Both the action potential duration and the phasic and tonic components of contraction were influenced by the frequency of stimulation. Increasing the stimulation frequency from 0.5 to 1.5 Hz caused the action potential duration to decrease (Figure 3⇓, top). Additionally, this increase in stimulation frequency also caused a decrease in the magnitude of the phasic component of contraction and the shortening and eventual elimination of the tonic portion of the contraction (Figure 3⇓, bottom). These results strongly support the idea that voltage-dependent processes determine the tonic component of contraction and influence the phasic component of contraction.

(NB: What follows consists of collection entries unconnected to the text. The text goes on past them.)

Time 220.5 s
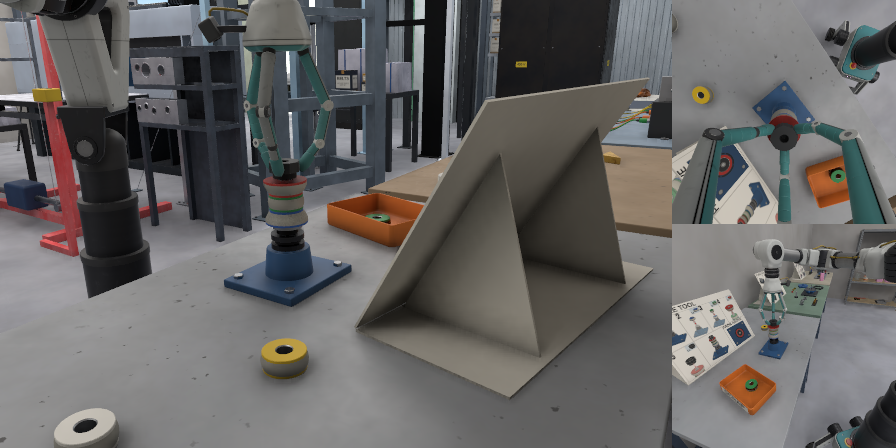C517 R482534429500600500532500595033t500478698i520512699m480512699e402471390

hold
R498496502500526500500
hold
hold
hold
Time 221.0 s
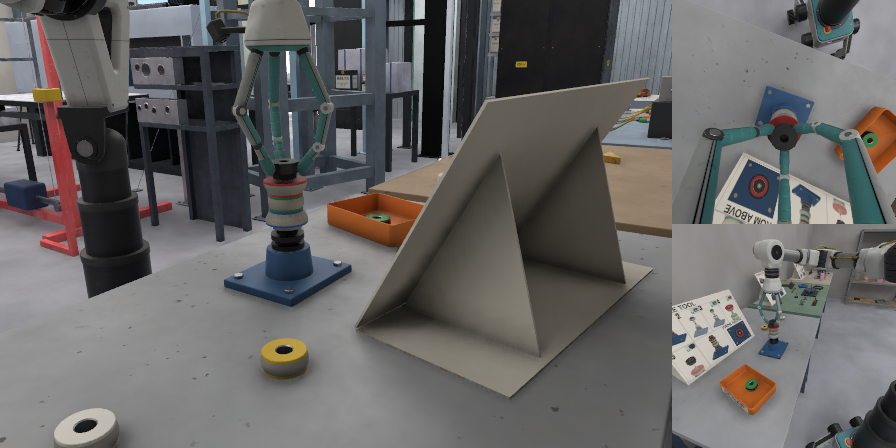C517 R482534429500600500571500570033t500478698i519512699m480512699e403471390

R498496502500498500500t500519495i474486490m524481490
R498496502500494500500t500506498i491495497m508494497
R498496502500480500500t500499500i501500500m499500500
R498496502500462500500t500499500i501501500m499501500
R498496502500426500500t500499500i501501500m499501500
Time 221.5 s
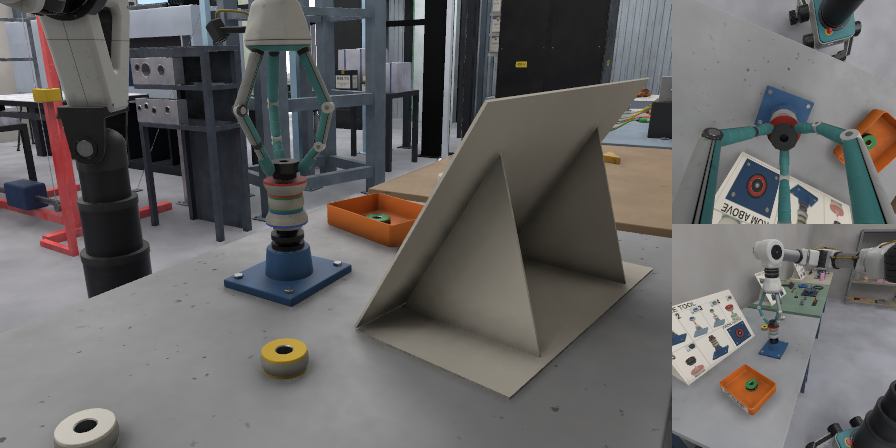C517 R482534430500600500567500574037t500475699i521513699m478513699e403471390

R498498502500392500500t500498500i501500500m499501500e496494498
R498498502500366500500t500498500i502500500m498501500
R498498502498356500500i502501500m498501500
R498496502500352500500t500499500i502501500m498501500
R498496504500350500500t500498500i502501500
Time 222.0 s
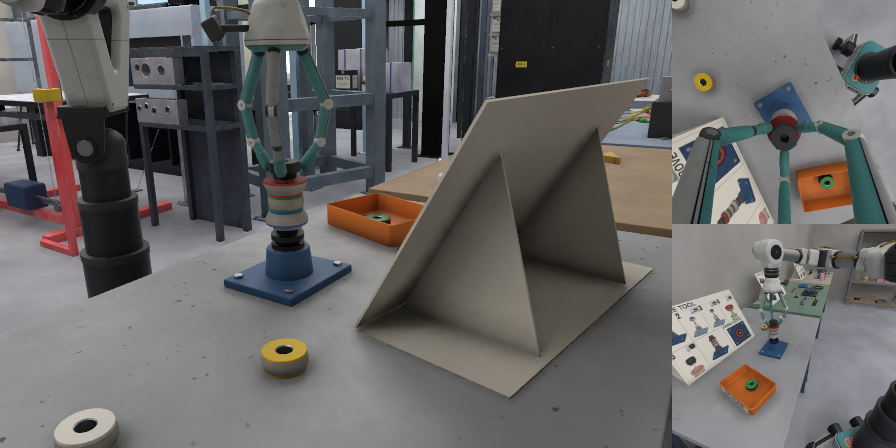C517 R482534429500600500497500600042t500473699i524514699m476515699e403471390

Caffeine-Induced Ca2+ Transients
The magnitude of the phasic component of the Ca2+ transients in failing human myocytes is smaller than what we have observed in normal myocytes from other species studied under identical experimental conditions.26 The idea that peak systolic Ca2+ is smaller than normal in failing human ventricular myocytes is also well supported by a number of studies from other laboratories.12 27 28 The reduced peak systolic Ca2+ of failing human myocytes could result from defects in Ca2+ influx, excitation-contraction coupling, and/or SR Ca2+ loading. We studied the idea that the amount of Ca2+ in the SR is abnormal by inducing full SR Ca2+ release with a caffeine spritz that was substituted for an action potential.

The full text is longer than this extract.